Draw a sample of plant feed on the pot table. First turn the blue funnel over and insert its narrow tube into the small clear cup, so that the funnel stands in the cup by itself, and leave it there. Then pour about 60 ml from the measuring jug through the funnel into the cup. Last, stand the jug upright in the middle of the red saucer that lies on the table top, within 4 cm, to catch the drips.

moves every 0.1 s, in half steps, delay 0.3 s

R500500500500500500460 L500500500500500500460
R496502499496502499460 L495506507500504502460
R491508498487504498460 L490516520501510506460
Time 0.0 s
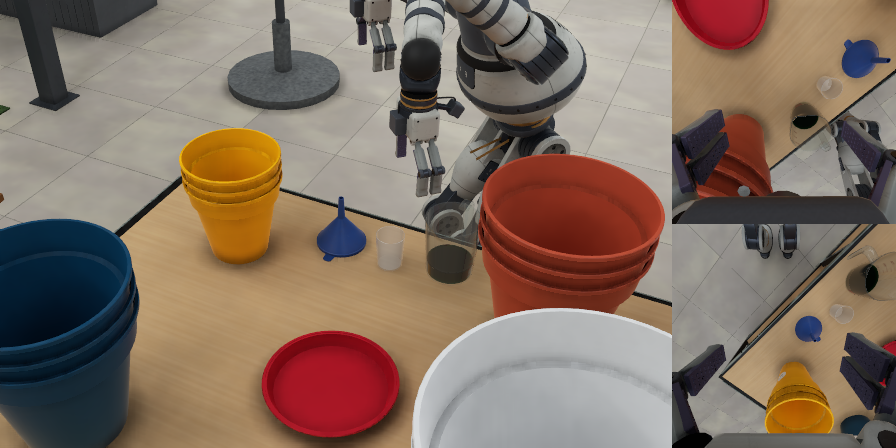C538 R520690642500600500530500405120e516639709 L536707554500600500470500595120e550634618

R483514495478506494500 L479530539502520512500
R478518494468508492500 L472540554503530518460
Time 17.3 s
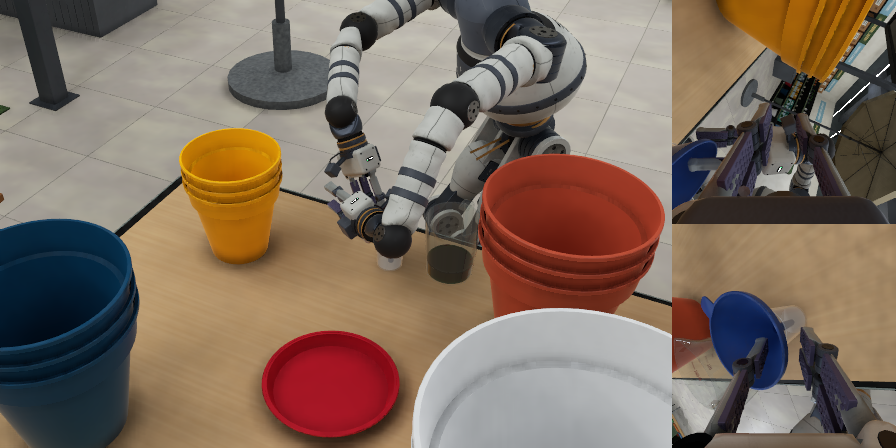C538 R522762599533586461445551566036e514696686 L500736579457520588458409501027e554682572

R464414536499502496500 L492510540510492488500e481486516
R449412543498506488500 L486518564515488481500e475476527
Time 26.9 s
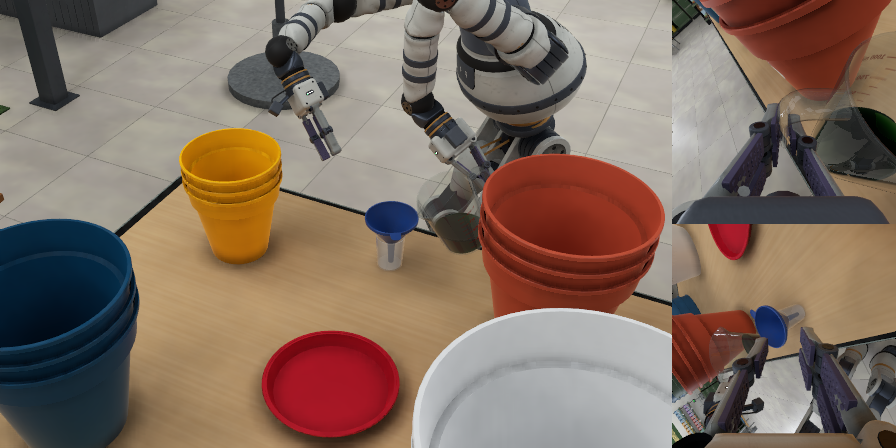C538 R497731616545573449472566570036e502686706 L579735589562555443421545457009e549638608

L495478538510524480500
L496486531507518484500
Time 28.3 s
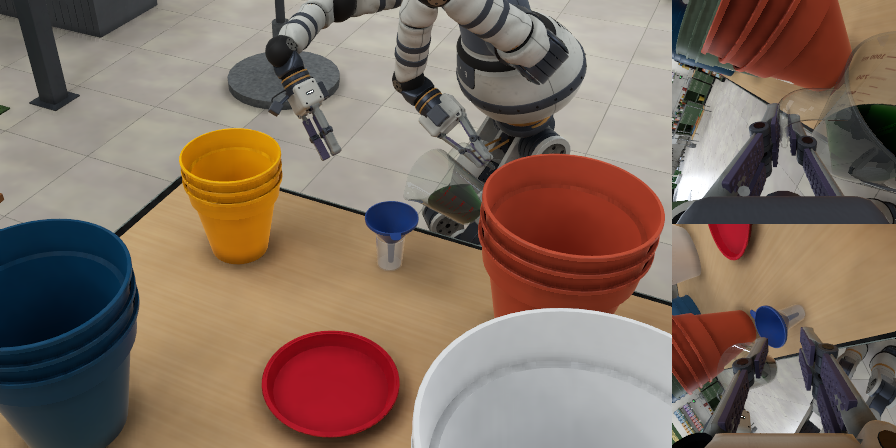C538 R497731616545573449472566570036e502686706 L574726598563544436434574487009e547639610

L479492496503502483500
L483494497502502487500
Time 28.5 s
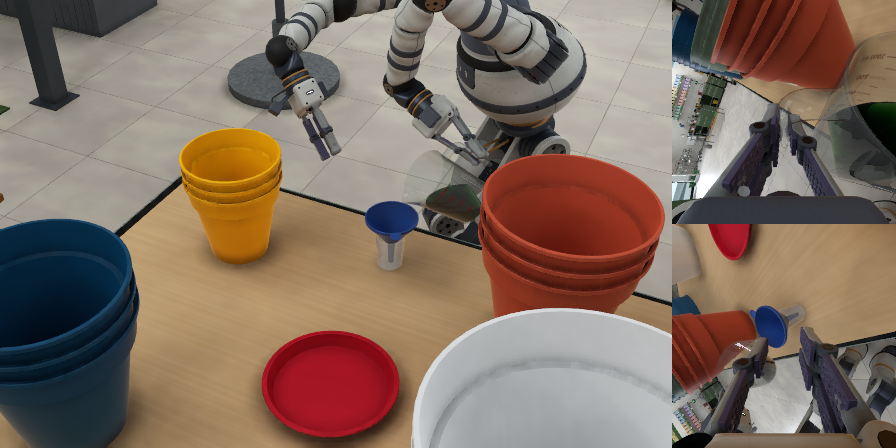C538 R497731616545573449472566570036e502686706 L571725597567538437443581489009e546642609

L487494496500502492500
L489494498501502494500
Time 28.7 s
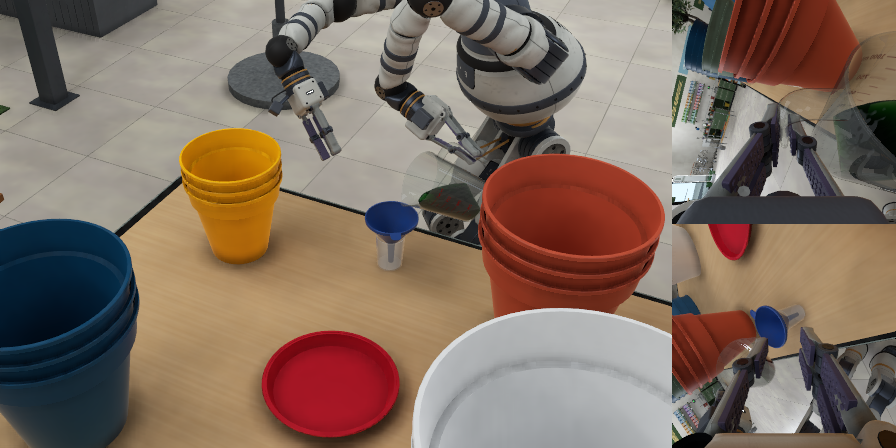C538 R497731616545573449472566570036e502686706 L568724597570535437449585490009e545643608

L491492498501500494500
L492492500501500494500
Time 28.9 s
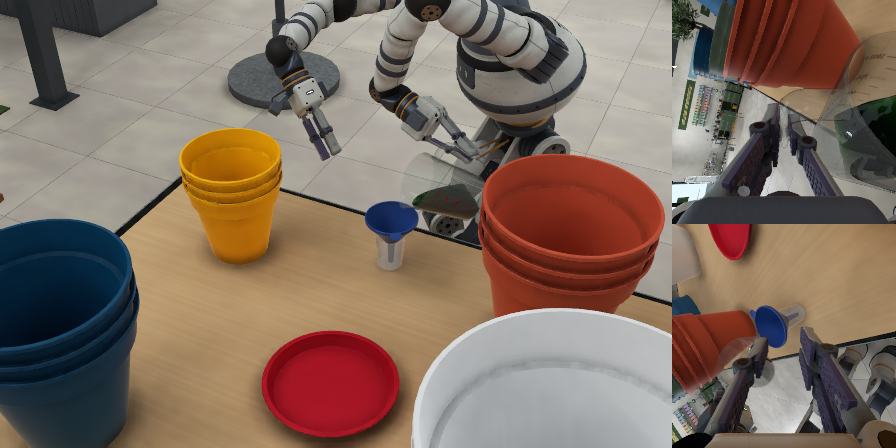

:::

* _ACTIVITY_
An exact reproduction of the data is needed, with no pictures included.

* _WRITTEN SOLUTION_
Draw a sample of plant feed on the pot table. First turn the blue funnel over and insert its narrow tube into the small clear cup, so that the funnel stands in the cup by itself, and leave it there. Then pour about 60 ml from the measuring jug through the funnel into the cup. Last, stand the jug upright in the middle of the red saucer that lies on the table top, within 4 cm, to catch the drips.

moves every 0.1 s, in half steps, delay 0.3 s

R500500500500500500460 L500500500500500500460
R496502499496502499460 L495506507500504502460
R491508498487504498460 L490516520501510506460
Time 0.0 s
C538 R520690642500600500530500405120e516639709 L536707554500600500470500595120e550634618

R483514495478506494500 L479530539502520512500
R478518494468508492500 L472540554503530518460
Time 17.3 s
C538 R522762599533586461445551566036e514696686 L500736579457520588458409501027e554682572

R464414536499502496500 L492510540510492488500e481486516
R449412543498506488500 L486518564515488481500e475476527
Time 26.9 s
C538 R497731616545573449472566570036e502686706 L579735589562555443421545457009e549638608

L495478538510524480500
L496486531507518484500
Time 28.3 s
C538 R497731616545573449472566570036e502686706 L574726598563544436434574487009e547639610

L479492496503502483500
L483494497502502487500
Time 28.5 s
C538 R497731616545573449472566570036e502686706 L571725597567538437443581489009e546642609

L487494496500502492500
L489494498501502494500
Time 28.7 s
C538 R497731616545573449472566570036e502686706 L568724597570535437449585490009e545643608

L491492498501500494500
L492492500501500494500
Time 28.9 s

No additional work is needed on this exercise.